Saint Alphonsus home health and hospice agency cited for ‘systemic failures’
Medicare plans to stop paying a Boise-based home health and hospice agency to care for people on Medicare and Medicaid after the agency failed two inspections.
Saint Alphonsus Home Health and Hospice fell out of compliance with a federal law that requires agencies to “provide services which are sufficient to meet the needs of its patients,” according to a March 17 legal notice by the Centers for Medicare and Medicaid Services.
Inspectors reported an unlicensed nurse and incidents where employees failed to administer drugs and treatments prescribed by patients’ physicians, among other problems.
The agency is a joint venture between Saint Alphonsus and Frontier Home Health and Hospice, a network of agencies in the Mountain West and Alaska. It has been approved to take Medicare patients since 1978 and provided hundreds of visits to Treasure Valley patients in its most recent fiscal year.
The violations “do not impact patient health and safety,” said Brad Hoaglun, director of communications and public relations for Saint Alphonsus Health System. “The home health agency strongly disagrees with the citations and is in the process of appealing the findings.”

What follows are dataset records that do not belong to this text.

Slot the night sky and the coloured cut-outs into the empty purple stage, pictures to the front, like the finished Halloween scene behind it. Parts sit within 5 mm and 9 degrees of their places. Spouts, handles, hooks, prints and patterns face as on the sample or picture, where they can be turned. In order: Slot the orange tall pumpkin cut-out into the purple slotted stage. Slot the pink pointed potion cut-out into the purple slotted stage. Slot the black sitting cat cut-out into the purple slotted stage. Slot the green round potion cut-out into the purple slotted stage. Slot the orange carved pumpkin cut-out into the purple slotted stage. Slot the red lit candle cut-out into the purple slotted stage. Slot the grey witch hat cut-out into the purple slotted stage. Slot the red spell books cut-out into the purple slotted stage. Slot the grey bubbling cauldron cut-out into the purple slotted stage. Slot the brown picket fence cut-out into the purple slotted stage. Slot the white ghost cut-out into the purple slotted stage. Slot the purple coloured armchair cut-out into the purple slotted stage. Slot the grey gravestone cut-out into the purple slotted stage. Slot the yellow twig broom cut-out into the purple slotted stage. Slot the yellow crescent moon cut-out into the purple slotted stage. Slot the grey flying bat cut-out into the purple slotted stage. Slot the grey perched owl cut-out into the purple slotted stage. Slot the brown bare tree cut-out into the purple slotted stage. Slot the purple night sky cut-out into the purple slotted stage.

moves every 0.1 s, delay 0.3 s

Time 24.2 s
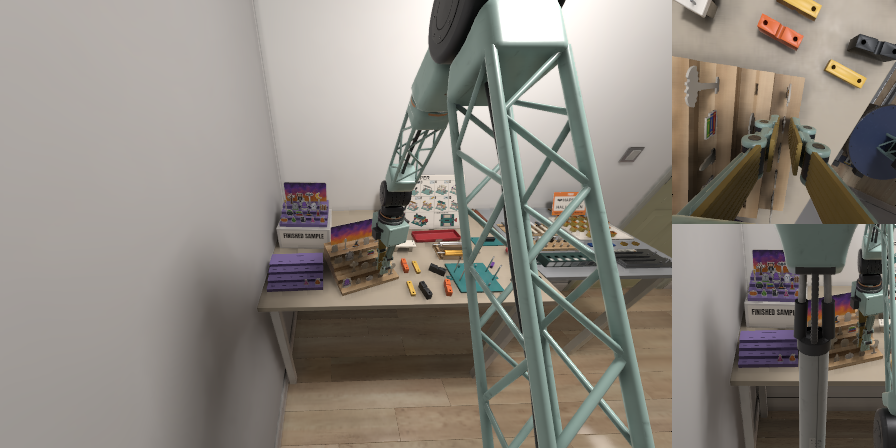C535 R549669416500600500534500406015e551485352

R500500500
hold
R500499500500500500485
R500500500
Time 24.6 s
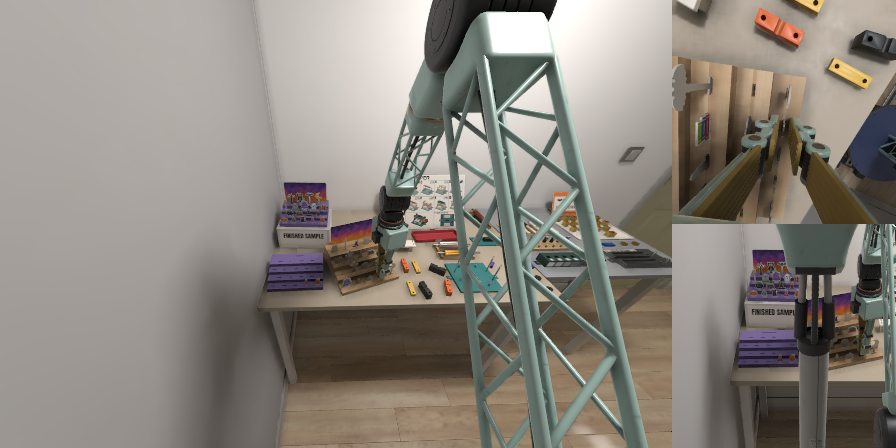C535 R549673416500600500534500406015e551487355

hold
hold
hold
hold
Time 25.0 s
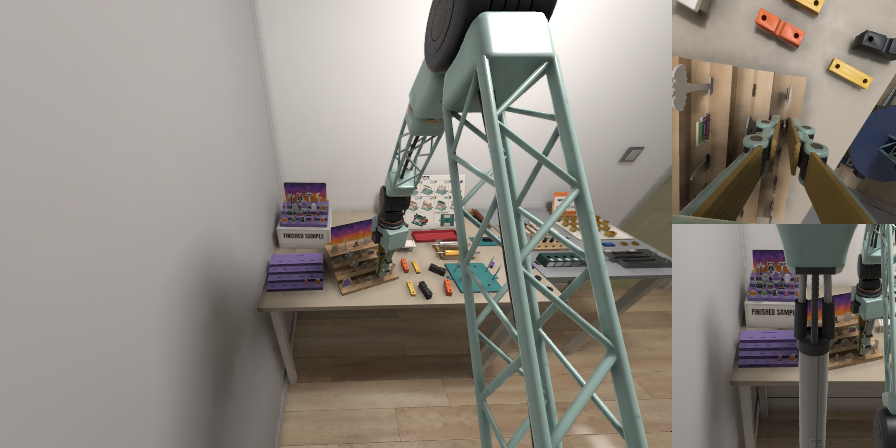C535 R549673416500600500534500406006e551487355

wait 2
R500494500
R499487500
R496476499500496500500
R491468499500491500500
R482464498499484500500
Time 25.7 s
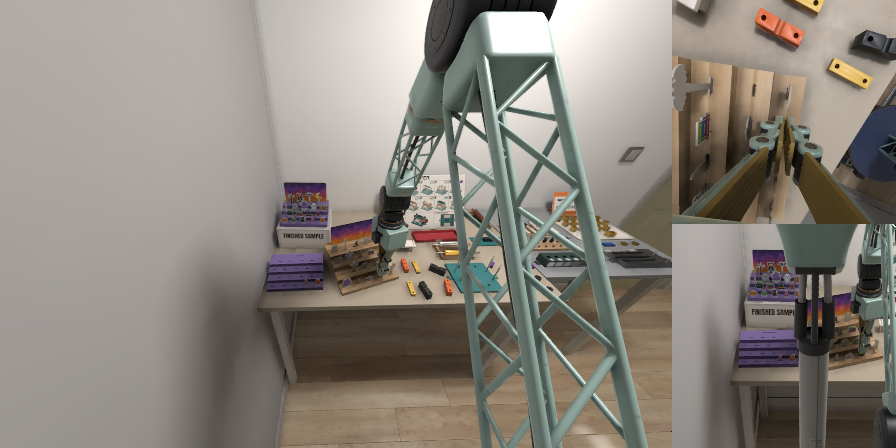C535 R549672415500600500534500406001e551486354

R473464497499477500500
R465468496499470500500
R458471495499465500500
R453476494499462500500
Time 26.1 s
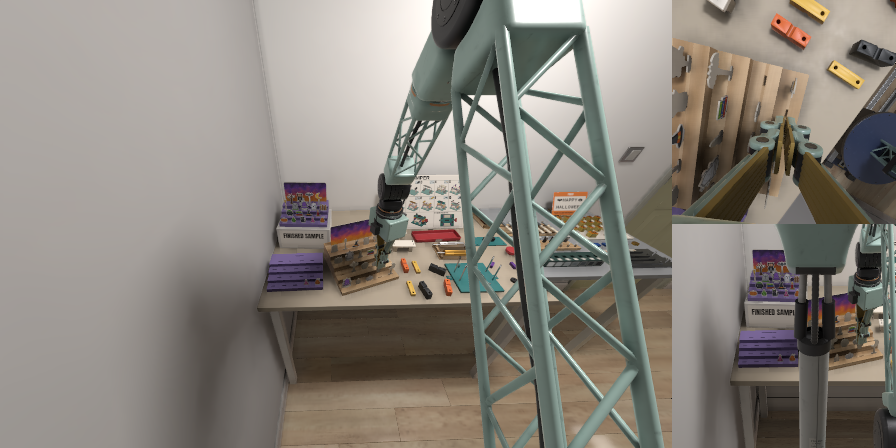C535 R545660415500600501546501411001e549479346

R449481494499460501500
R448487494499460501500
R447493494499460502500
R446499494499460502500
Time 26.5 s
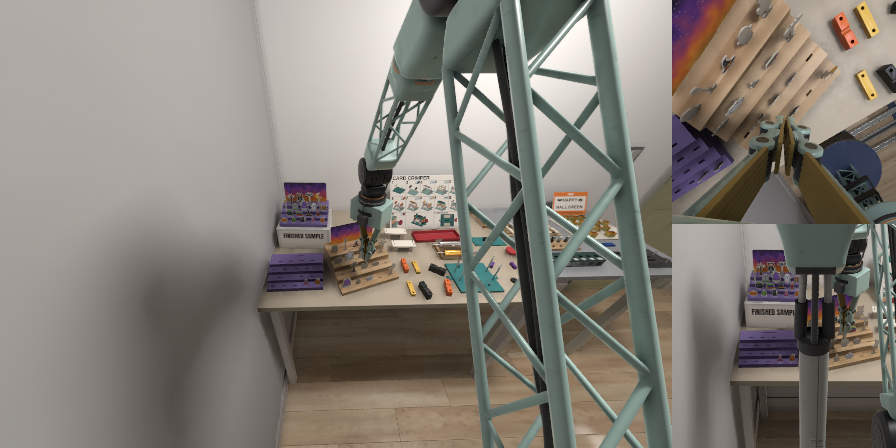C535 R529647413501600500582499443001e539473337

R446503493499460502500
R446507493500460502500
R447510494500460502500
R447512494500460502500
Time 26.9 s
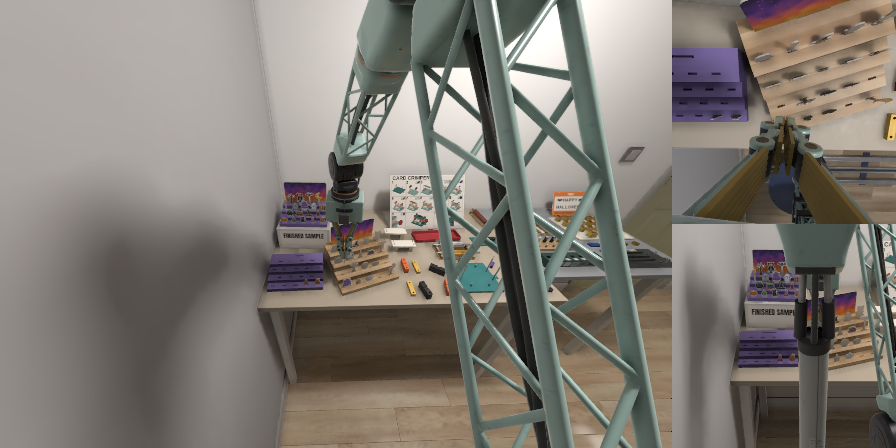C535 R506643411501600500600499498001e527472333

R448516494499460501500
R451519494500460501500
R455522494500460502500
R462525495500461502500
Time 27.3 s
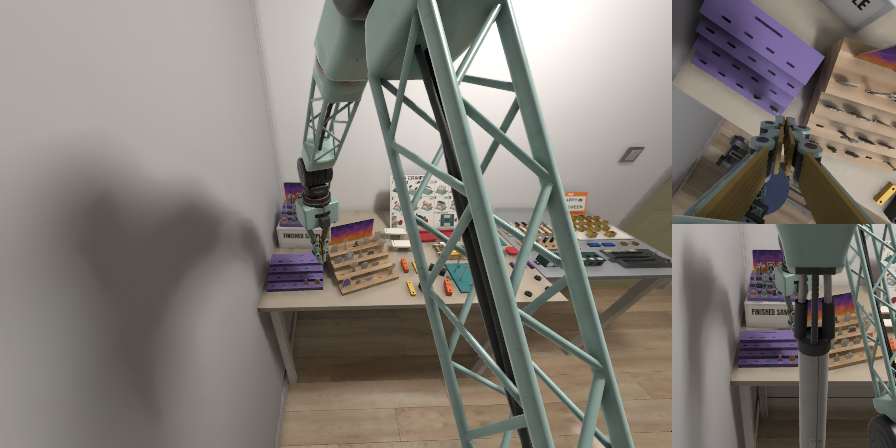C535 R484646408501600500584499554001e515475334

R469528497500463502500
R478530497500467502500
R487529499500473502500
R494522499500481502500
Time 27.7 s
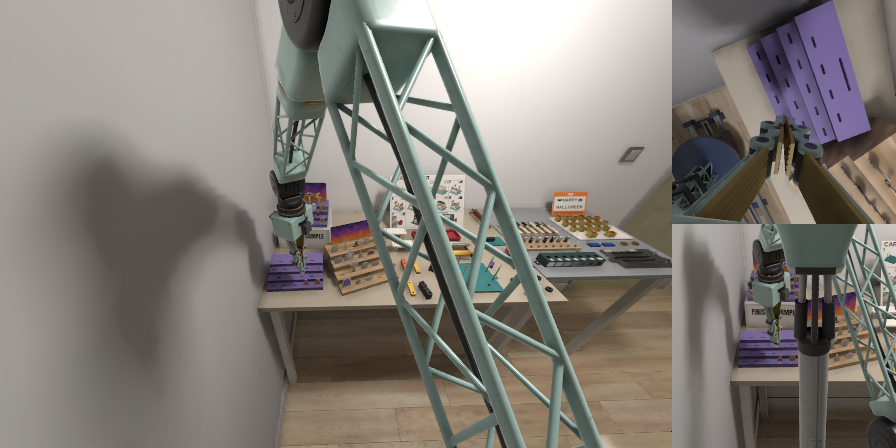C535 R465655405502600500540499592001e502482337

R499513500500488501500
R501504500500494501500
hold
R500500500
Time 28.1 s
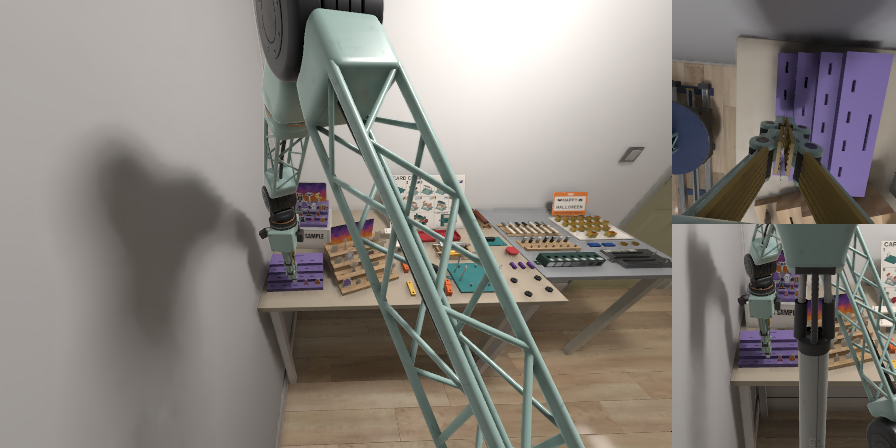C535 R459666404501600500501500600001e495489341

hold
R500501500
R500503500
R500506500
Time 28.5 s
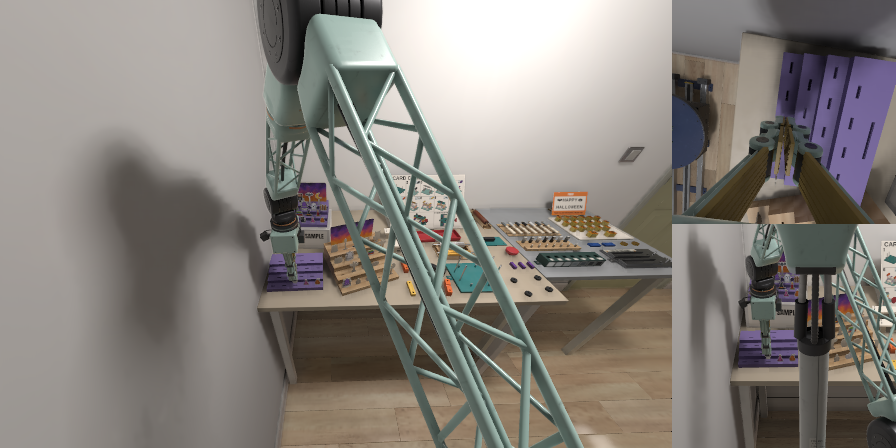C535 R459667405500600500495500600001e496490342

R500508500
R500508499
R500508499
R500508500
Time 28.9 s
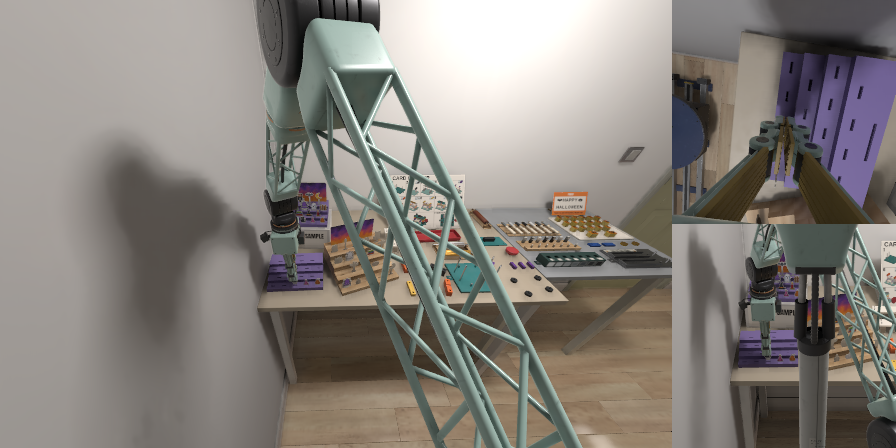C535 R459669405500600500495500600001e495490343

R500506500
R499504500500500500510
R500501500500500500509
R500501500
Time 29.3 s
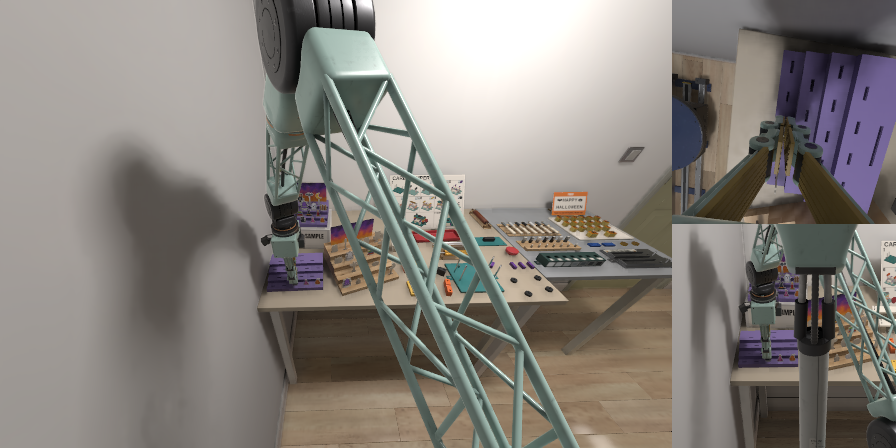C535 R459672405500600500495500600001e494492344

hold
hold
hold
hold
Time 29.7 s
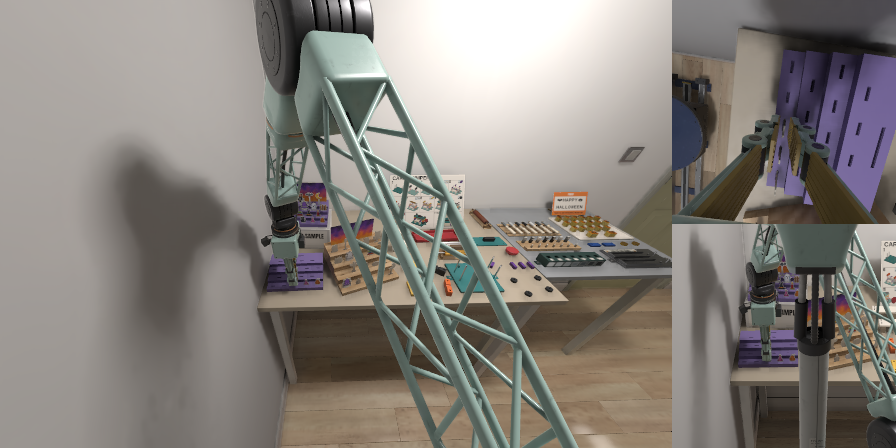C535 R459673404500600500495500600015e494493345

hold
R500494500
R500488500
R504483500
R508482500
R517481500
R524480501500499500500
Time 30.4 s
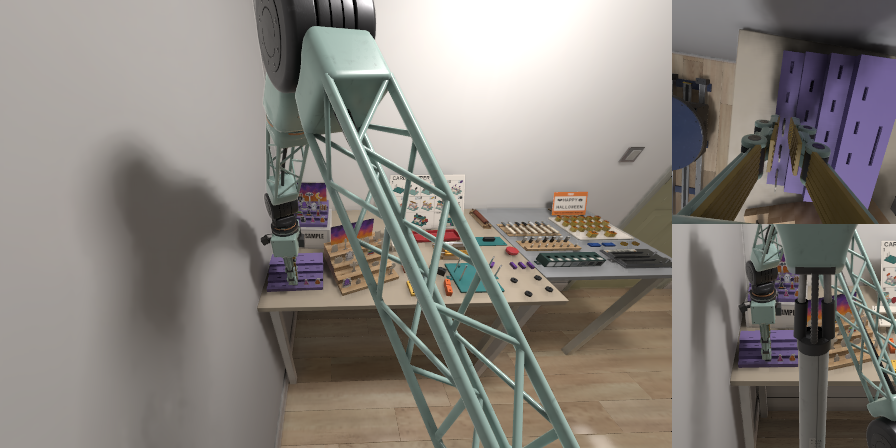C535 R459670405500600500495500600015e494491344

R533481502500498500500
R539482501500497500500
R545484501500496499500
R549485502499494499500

The state’s Bureau of Facility Standards, which conducts inspections on behalf of Medicare, found violations Oct. 3 and again in a Dec. 6 follow-up inspection.
The October inspection report said that “systemic failures seriously impeded the agency’s organizational functioning and negatively impacted the quality, coordination and safety of patient care.” For example, one of the agency’s nurses provided care to 18 home-health patients without a current license.
The agency responded by saying it would check licenses at least monthly, taking workers off the patient schedule until they provide proof that they are licensed.
The December inspection found that, among other problems, Saint Alphonsus Home Health and Hospice did not make sure its staff followed patients’ care plans, which were incomplete. Employees failed to notify doctors of changes in patients’ conditions and did not give drugs and treatments as ordered by doctors, the inspection report said.
“This resulted in unmet patient needs and care provided without physician authorization,” the report said.
The state did another inspection more recently, but that inspection report is not yet public.
The agency filed its appeal Feb. 7, Hoaglun said. If the appeal is denied, the agency would have 30 days from April 3 to transfer patients to new health care providers.
The agency’s quality rating — 3 1/2 out of five stars — is slightly above the national average on the federal Home Health Compare website. More than 300 surveys from patients who received care from the agency between July 1, 2015, and June 30, 2016, gave it a rating slightly below average for Idaho and for the U.S., according to the website.